Making Diverse Voices a Priority in Events

 
Screen Shot 2020-10-01 at 1.57.01 PM.png

This week cred was joined by Valerie Jackson (Procor), Lili Gangas (Kapor Center), and Wahab Owolabi (URx & Facebook) for an important discussion on how event professionals can incorporate diversity and inclusion into their events. Diving into the impact of agendas featuring all-female speakers, to tracks focused on tech for POC, this interactive panel shared their insights into what will shape the events industry and agendas curated moving forward. 

Here are a few highlights from the discussion:

  • “Don't make diversity a side dish. Make it the main one." - Valerie Jackson (Procore)

  • Know your audience and remember to ask yourself, “Is everyone spoken to?”

  • Make diversity, equity, and inclusion part of your planning process. 

  • Understand your blind spots and leverage your network and partnerships to find solutions.

Couldn’t tune in live? Learn from the speakers themselves in the full recording:

More about the speakers.

Valerie Jackson, Senior Director, Global Inclusion and Diversity, Procore
Valerie Jackson currently serves as Senior Director of Global Inclusion and Diversity at Procore Technologies, where she helps all Procorians to build a more inclusive culture and a stronger, better business. A passionate developer of people and opportunities, Valerie has focused on building and leading inclusion initiatives in global companies for nearly 15 years, primarily in the legal industry. Earlier in her career, Valerie also practiced corporate finance law and served as an international policy advisor and negotiator for the U.S. public accounting regulator. A proud Atlanta native, Valerie has lived in 6 countries and now calls Southern California home. She earned her undergraduate degree with honors from Harvard University and her law degree from Georgetown University Law Center. 

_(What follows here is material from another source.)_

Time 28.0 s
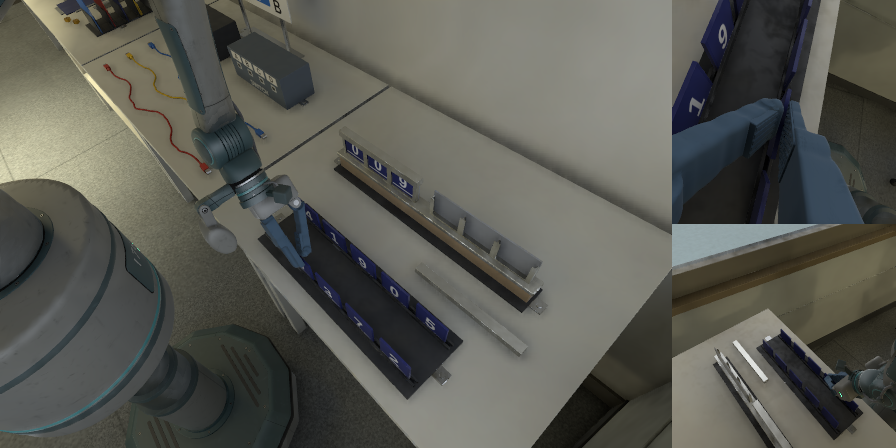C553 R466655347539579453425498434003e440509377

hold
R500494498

Lili Gangas, Chief Technology Community Officer, Kapor Center
Lili is the Chief Technology Community Officer. In this role, Lili helps catalyze Oakland’s emergence as a social impact hub of tech done right – where tech, diverse talent, and action-driven partnerships can tackle pressing social and economic inequities of our communities head-on. Before coming to the Kapor Center, Lili was an Associate Principal at Accenture Technology Lab’s Open Innovation team, building bridges between startups and Global 2000 commercial clients through cross sector collaboration. She was also a founding member of the team at Booz Allen specializing in crowdsourcing, prize challenges, and open data solutions for the public sector. Before that, Lili could be found in the lab working on firmware solutions for the aerospace industry as a Senior Multi-Disciplined Software Engineer at Raytheon Space and Airborne Systems. Lili holds an MBA from New York University Stern School of Business, a B.S. in Electrical Engineering from the University of Southern California and Systems Engineering Certification from UCLA Extension. In addition to her day jobs, Lili was an active TechStars Startup Weekend DC organizer, a judge of the Small Business Administration (SBA)’s Startup in a Day Challenge, an open data innovation panelist at the White House Council of Women and Girls session, and advisor to Dreamwakers.org and OpenDataNation.com. Outside of work, Lili enjoys getting to know cities via distance races – she’ a 5-time half marathoner and last year completed her first full marathon.

Wahab Owolabi, Founder, URx and Diversity Business Partner, Facebook
Wahab is an entrepreneur, a product manager, a recruiter, a marketer, and an athlete. He's worked at Startups, Universities, and in Venture Capital. He loves finding new ways to apply his unique skill set to solve problems and move teams forward. He enjoys building diverse communities of talent and scaling networks to achieve a common goal whether that is building engineering teams to fuel a startup (Rubrik), growing a network of future entrepreneurs and software engineers (a16z), or bringing a sense of community and belonging to the recruiting community (URx). As a leader, Wahab believes in a team-first approach. He finds opportunities to make an impact, move forward positive conversations around diversity & inclusion in tech, and support people less privileged are the most exciting.